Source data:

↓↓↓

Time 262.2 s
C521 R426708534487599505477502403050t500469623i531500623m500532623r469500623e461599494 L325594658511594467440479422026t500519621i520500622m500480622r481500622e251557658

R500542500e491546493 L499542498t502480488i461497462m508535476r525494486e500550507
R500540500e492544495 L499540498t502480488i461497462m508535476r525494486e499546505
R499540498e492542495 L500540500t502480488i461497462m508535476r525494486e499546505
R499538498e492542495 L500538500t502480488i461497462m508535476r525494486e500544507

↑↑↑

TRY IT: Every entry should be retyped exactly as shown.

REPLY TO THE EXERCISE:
Time 262.2 s
C521 R426708534487599505477502403050t500469623i531500623m500532623r469500623e461599494 L325594658511594467440479422026t500519621i520500622m500480622r481500622e251557658

R500542500e491546493 L499542498t502480488i461497462m508535476r525494486e500550507
R500540500e492544495 L499540498t502480488i461497462m508535476r525494486e499546505
R499540498e492542495 L500540500t502480488i461497462m508535476r525494486e499546505
R499538498e492542495 L500538500t502480488i461497462m508535476r525494486e500544507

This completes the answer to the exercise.